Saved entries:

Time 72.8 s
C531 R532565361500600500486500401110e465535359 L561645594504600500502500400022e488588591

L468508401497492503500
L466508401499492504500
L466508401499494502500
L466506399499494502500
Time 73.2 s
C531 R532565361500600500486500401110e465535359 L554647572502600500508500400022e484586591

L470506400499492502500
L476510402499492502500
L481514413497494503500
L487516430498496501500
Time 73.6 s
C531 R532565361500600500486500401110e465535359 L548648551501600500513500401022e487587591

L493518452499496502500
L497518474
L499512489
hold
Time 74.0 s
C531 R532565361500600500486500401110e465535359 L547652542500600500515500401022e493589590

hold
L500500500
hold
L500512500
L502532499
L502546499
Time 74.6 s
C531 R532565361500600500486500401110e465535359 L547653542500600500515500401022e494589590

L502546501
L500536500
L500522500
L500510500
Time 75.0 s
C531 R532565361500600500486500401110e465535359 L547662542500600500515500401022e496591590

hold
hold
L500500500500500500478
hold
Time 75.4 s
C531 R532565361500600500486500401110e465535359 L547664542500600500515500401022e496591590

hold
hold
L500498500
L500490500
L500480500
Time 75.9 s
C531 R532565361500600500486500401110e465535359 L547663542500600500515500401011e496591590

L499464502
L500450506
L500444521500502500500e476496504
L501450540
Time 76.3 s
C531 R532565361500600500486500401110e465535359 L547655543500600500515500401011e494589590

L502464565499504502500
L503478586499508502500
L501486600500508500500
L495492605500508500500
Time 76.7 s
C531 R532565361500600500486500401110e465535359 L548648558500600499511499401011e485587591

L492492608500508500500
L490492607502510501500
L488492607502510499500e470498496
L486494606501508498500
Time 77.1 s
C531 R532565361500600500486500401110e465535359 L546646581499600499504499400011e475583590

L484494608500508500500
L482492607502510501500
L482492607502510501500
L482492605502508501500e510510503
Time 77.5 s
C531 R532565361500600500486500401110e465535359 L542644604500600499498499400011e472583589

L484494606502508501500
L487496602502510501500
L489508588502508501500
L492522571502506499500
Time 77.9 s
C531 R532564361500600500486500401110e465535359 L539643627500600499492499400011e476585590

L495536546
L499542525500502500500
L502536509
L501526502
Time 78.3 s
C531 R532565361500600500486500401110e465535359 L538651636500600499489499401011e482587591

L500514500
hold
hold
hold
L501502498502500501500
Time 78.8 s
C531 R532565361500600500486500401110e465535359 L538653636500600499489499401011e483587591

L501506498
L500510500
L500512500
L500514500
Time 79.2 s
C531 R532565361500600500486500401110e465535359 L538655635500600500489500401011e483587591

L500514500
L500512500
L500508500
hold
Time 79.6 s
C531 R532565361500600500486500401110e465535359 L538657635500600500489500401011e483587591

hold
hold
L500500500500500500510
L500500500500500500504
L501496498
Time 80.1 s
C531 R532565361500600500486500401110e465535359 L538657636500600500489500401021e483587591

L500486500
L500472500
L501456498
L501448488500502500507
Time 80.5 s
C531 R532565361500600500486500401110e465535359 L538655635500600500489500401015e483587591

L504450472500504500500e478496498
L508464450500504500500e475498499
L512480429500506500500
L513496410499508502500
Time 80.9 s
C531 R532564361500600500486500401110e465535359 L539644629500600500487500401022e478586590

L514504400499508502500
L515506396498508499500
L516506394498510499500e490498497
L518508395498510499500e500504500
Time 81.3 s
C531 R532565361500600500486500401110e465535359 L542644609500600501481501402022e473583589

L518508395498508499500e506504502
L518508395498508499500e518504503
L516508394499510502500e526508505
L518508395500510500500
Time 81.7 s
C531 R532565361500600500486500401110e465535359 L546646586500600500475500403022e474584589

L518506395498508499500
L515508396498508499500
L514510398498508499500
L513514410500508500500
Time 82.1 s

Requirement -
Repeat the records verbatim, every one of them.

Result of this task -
Time 72.8 s
C531 R532565361500600500486500401110e465535359 L561645594504600500502500400022e488588591

L468508401497492503500
L466508401499492504500
L466508401499494502500
L466506399499494502500
Time 73.2 s
C531 R532565361500600500486500401110e465535359 L554647572502600500508500400022e484586591

L470506400499492502500
L476510402499492502500
L481514413497494503500
L487516430498496501500
Time 73.6 s
C531 R532565361500600500486500401110e465535359 L548648551501600500513500401022e487587591

L493518452499496502500
L497518474
L499512489
hold
Time 74.0 s
C531 R532565361500600500486500401110e465535359 L547652542500600500515500401022e493589590

hold
L500500500
hold
L500512500
L502532499
L502546499
Time 74.6 s
C531 R532565361500600500486500401110e465535359 L547653542500600500515500401022e494589590

L502546501
L500536500
L500522500
L500510500
Time 75.0 s
C531 R532565361500600500486500401110e465535359 L547662542500600500515500401022e496591590

hold
hold
L500500500500500500478
hold
Time 75.4 s
C531 R532565361500600500486500401110e465535359 L547664542500600500515500401022e496591590

hold
hold
L500498500
L500490500
L500480500
Time 75.9 s
C531 R532565361500600500486500401110e465535359 L547663542500600500515500401011e496591590

L499464502
L500450506
L500444521500502500500e476496504
L501450540
Time 76.3 s
C531 R532565361500600500486500401110e465535359 L547655543500600500515500401011e494589590

L502464565499504502500
L503478586499508502500
L501486600500508500500
L495492605500508500500
Time 76.7 s
C531 R532565361500600500486500401110e465535359 L548648558500600499511499401011e485587591

L492492608500508500500
L490492607502510501500
L488492607502510499500e470498496
L486494606501508498500
Time 77.1 s
C531 R532565361500600500486500401110e465535359 L546646581499600499504499400011e475583590

L484494608500508500500
L482492607502510501500
L482492607502510501500
L482492605502508501500e510510503
Time 77.5 s
C531 R532565361500600500486500401110e465535359 L542644604500600499498499400011e472583589

L484494606502508501500
L487496602502510501500
L489508588502508501500
L492522571502506499500
Time 77.9 s
C531 R532564361500600500486500401110e465535359 L539643627500600499492499400011e476585590

L495536546
L499542525500502500500
L502536509
L501526502
Time 78.3 s
C531 R532565361500600500486500401110e465535359 L538651636500600499489499401011e482587591

L500514500
hold
hold
hold
L501502498502500501500
Time 78.8 s
C531 R532565361500600500486500401110e465535359 L538653636500600499489499401011e483587591

L501506498
L500510500
L500512500
L500514500
Time 79.2 s
C531 R532565361500600500486500401110e465535359 L538655635500600500489500401011e483587591

L500514500
L500512500
L500508500
hold
Time 79.6 s
C531 R532565361500600500486500401110e465535359 L538657635500600500489500401011e483587591

hold
hold
L500500500500500500510
L500500500500500500504
L501496498
Time 80.1 s
C531 R532565361500600500486500401110e465535359 L538657636500600500489500401021e483587591

L500486500
L500472500
L501456498
L501448488500502500507
Time 80.5 s
C531 R532565361500600500486500401110e465535359 L538655635500600500489500401015e483587591

L504450472500504500500e478496498
L508464450500504500500e475498499
L512480429500506500500
L513496410499508502500
Time 80.9 s
C531 R532564361500600500486500401110e465535359 L539644629500600500487500401022e478586590

L514504400499508502500
L515506396498508499500
L516506394498510499500e490498497
L518508395498510499500e500504500
Time 81.3 s
C531 R532565361500600500486500401110e465535359 L542644609500600501481501402022e473583589

L518508395498508499500e506504502
L518508395498508499500e518504503
L516508394499510502500e526508505
L518508395500510500500
Time 81.7 s
C531 R532565361500600500486500401110e465535359 L546646586500600500475500403022e474584589

L518506395498508499500
L515508396498508499500
L514510398498508499500
L513514410500508500500
Time 82.1 s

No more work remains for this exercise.